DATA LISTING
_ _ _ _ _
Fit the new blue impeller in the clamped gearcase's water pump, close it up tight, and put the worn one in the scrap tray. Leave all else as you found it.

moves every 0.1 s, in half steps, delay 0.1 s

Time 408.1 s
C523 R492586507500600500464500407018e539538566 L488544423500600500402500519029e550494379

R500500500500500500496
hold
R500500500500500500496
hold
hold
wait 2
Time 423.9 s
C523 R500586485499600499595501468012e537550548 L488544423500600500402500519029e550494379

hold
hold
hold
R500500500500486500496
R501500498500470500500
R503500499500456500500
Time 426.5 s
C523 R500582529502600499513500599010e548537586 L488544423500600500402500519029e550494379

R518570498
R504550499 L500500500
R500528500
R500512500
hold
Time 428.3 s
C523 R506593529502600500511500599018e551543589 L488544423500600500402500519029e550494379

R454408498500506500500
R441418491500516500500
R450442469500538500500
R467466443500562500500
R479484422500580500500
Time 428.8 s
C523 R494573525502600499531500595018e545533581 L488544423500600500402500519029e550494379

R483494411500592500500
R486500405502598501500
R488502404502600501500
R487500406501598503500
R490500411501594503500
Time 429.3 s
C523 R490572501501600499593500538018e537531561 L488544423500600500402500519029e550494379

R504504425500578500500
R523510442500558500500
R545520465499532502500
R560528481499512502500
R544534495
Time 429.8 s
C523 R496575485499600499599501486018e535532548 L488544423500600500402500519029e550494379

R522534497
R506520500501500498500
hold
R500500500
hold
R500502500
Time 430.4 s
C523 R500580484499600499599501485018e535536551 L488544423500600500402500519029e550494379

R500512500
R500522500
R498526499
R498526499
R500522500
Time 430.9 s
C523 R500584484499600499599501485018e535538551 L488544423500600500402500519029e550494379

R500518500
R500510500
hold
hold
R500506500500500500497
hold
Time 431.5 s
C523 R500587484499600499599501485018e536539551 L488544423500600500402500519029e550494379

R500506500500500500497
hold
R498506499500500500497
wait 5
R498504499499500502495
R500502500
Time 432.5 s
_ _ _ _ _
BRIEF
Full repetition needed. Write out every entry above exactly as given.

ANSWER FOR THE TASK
Fit the new blue impeller in the clamped gearcase's water pump, close it up tight, and put the worn one in the scrap tray. Leave all else as you found it.

moves every 0.1 s, in half steps, delay 0.1 s

Time 408.1 s
C523 R492586507500600500464500407018e539538566 L488544423500600500402500519029e550494379

R500500500500500500496
hold
R500500500500500500496
hold
hold
wait 2
Time 423.9 s
C523 R500586485499600499595501468012e537550548 L488544423500600500402500519029e550494379

hold
hold
hold
R500500500500486500496
R501500498500470500500
R503500499500456500500
Time 426.5 s
C523 R500582529502600499513500599010e548537586 L488544423500600500402500519029e550494379

R518570498
R504550499 L500500500
R500528500
R500512500
hold
Time 428.3 s
C523 R506593529502600500511500599018e551543589 L488544423500600500402500519029e550494379

R454408498500506500500
R441418491500516500500
R450442469500538500500
R467466443500562500500
R479484422500580500500
Time 428.8 s
C523 R494573525502600499531500595018e545533581 L488544423500600500402500519029e550494379

R483494411500592500500
R486500405502598501500
R488502404502600501500
R487500406501598503500
R490500411501594503500
Time 429.3 s
C523 R490572501501600499593500538018e537531561 L488544423500600500402500519029e550494379

R504504425500578500500
R523510442500558500500
R545520465499532502500
R560528481499512502500
R544534495
Time 429.8 s
C523 R496575485499600499599501486018e535532548 L488544423500600500402500519029e550494379

R522534497
R506520500501500498500
hold
R500500500
hold
R500502500
Time 430.4 s
C523 R500580484499600499599501485018e535536551 L488544423500600500402500519029e550494379

R500512500
R500522500
R498526499
R498526499
R500522500
Time 430.9 s
C523 R500584484499600499599501485018e535538551 L488544423500600500402500519029e550494379

R500518500
R500510500
hold
hold
R500506500500500500497
hold
Time 431.5 s
C523 R500587484499600499599501485018e536539551 L488544423500600500402500519029e550494379

R500506500500500500497
hold
R498506499500500500497
wait 5
R498504499499500502495
R500502500
Time 432.5 s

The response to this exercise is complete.